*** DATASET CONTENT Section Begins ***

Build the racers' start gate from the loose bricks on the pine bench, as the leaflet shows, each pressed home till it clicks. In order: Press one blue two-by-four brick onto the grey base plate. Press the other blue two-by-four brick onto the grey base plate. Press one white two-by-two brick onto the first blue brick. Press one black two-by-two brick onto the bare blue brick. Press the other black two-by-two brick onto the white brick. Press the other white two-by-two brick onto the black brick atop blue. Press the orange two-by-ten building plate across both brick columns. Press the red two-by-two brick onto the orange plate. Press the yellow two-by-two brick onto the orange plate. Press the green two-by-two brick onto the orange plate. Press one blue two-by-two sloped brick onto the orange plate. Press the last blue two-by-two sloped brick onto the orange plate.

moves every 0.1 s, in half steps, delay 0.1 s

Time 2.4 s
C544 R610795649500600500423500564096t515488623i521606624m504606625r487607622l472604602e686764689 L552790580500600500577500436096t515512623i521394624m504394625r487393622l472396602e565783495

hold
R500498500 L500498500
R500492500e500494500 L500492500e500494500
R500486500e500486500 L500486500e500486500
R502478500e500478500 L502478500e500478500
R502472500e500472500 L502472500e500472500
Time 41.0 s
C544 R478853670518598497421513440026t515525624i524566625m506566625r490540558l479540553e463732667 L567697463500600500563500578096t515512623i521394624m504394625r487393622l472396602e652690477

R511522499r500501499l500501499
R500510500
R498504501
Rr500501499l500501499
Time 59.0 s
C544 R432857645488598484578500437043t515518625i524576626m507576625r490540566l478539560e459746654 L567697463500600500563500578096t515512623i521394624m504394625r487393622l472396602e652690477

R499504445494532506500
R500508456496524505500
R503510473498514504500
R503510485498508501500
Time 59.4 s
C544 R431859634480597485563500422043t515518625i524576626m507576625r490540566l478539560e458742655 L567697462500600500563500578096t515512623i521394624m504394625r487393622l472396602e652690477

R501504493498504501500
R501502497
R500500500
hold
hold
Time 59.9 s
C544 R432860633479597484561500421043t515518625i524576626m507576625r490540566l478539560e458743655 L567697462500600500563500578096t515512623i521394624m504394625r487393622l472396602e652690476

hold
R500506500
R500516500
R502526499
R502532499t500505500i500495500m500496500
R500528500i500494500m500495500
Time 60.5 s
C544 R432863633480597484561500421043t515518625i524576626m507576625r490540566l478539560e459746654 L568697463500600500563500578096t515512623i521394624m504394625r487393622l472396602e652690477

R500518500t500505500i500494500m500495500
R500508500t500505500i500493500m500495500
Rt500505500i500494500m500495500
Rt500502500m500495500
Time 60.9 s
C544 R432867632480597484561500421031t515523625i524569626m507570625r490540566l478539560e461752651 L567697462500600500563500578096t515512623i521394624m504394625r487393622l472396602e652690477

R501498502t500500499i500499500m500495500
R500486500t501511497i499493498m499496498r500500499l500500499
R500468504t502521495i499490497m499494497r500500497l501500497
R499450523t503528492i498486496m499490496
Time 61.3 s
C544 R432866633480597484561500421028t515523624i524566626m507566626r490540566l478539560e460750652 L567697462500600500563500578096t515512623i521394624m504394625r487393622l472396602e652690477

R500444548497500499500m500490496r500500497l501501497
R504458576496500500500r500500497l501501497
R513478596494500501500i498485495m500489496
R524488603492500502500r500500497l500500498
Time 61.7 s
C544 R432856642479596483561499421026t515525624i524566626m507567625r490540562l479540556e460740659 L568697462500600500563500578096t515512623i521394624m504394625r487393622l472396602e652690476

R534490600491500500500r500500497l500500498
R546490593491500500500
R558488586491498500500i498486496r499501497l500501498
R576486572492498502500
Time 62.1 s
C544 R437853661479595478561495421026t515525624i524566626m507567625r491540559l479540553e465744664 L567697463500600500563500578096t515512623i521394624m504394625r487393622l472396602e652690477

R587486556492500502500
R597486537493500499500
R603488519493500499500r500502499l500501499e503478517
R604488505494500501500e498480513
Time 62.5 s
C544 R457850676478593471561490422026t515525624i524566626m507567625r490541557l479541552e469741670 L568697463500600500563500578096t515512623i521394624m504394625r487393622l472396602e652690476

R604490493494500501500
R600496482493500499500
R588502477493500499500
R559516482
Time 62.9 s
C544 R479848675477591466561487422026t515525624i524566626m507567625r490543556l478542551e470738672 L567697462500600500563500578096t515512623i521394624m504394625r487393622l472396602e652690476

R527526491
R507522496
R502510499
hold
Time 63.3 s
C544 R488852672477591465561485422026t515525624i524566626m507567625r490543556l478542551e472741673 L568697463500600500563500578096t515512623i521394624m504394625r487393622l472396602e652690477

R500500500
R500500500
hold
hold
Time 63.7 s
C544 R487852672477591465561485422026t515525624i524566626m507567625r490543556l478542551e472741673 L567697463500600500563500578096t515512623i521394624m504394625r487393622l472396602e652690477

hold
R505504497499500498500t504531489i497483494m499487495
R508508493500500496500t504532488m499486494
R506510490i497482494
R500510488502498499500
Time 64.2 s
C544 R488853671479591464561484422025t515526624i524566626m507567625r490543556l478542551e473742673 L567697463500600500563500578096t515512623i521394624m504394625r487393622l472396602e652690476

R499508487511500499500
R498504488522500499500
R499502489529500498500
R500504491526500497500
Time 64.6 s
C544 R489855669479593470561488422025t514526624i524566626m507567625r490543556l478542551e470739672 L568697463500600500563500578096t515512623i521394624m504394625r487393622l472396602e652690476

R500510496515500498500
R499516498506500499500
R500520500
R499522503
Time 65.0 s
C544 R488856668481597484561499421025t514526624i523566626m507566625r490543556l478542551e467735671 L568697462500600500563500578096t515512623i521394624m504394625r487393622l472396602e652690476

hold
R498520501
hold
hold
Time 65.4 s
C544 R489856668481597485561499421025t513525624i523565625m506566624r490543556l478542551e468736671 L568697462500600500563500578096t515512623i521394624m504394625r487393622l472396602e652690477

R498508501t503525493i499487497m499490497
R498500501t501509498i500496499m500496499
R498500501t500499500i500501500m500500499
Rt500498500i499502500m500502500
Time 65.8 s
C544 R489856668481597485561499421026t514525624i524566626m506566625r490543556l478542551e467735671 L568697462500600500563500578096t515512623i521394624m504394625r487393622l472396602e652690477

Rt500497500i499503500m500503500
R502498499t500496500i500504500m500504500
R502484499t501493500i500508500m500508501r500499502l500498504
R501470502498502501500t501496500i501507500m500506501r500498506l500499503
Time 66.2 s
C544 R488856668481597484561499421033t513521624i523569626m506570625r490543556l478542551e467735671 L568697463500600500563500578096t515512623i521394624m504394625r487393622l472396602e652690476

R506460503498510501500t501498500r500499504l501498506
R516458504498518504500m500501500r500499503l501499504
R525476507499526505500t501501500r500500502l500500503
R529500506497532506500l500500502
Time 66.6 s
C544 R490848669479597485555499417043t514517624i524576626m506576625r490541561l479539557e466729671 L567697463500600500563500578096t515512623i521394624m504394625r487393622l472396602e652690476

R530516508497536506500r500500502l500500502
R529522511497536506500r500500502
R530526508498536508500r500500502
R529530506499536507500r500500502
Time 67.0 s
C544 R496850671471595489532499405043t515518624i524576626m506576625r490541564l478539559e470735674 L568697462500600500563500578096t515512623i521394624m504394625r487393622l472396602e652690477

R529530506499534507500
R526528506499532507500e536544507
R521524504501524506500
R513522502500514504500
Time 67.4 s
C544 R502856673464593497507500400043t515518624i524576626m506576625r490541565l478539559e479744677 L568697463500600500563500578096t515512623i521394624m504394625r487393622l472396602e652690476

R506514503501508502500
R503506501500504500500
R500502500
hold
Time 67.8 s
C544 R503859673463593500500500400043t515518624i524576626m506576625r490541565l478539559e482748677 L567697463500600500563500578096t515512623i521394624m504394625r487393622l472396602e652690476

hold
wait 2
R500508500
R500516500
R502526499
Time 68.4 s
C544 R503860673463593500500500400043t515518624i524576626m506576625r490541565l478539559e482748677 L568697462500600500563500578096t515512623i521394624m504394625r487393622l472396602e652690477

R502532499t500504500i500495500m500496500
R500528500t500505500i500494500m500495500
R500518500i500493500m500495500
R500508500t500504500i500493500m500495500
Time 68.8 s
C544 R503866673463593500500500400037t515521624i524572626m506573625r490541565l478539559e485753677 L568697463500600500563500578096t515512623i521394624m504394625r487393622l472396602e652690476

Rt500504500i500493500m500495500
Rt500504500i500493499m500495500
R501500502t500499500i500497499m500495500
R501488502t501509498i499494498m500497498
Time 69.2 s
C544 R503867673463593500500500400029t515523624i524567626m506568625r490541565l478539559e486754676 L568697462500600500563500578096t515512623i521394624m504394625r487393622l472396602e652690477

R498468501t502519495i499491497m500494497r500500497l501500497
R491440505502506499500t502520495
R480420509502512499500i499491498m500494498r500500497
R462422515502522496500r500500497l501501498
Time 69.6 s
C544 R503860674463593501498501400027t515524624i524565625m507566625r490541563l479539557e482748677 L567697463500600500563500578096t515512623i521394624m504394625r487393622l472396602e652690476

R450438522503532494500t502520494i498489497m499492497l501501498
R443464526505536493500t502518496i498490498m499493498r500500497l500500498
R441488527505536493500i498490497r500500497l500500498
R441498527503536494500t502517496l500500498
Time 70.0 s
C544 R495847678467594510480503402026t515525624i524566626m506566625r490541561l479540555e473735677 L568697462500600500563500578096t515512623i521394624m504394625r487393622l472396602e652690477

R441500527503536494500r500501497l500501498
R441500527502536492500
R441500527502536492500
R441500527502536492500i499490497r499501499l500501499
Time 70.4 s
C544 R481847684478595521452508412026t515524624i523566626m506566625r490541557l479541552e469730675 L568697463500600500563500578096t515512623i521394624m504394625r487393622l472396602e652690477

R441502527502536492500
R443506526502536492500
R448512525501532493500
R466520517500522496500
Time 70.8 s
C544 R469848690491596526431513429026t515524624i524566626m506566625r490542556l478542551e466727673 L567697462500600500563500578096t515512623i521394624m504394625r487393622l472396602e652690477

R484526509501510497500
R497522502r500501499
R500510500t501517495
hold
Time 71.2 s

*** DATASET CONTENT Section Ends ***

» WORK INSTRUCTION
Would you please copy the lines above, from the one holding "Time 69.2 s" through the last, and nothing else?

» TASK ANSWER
Time 69.2 s
C544 R503867673463593500500500400029t515523624i524567626m506568625r490541565l478539559e486754676 L568697462500600500563500578096t515512623i521394624m504394625r487393622l472396602e652690477

R498468501t502519495i499491497m500494497r500500497l501500497
R491440505502506499500t502520495
R480420509502512499500i499491498m500494498r500500497
R462422515502522496500r500500497l501501498
Time 69.6 s
C544 R503860674463593501498501400027t515524624i524565625m507566625r490541563l479539557e482748677 L567697463500600500563500578096t515512623i521394624m504394625r487393622l472396602e652690476

R450438522503532494500t502520494i498489497m499492497l501501498
R443464526505536493500t502518496i498490498m499493498r500500497l500500498
R441488527505536493500i498490497r500500497l500500498
R441498527503536494500t502517496l500500498
Time 70.0 s
C544 R495847678467594510480503402026t515525624i524566626m506566625r490541561l479540555e473735677 L568697462500600500563500578096t515512623i521394624m504394625r487393622l472396602e652690477

R441500527503536494500r500501497l500501498
R441500527502536492500
R441500527502536492500
R441500527502536492500i499490497r499501499l500501499
Time 70.4 s
C544 R481847684478595521452508412026t515524624i523566626m506566625r490541557l479541552e469730675 L568697463500600500563500578096t515512623i521394624m504394625r487393622l472396602e652690477

R441502527502536492500
R443506526502536492500
R448512525501532493500
R466520517500522496500
Time 70.8 s
C544 R469848690491596526431513429026t515524624i524566626m506566625r490542556l478542551e466727673 L567697462500600500563500578096t515512623i521394624m504394625r487393622l472396602e652690477

R484526509501510497500
R497522502r500501499
R500510500t501517495
hold
Time 71.2 s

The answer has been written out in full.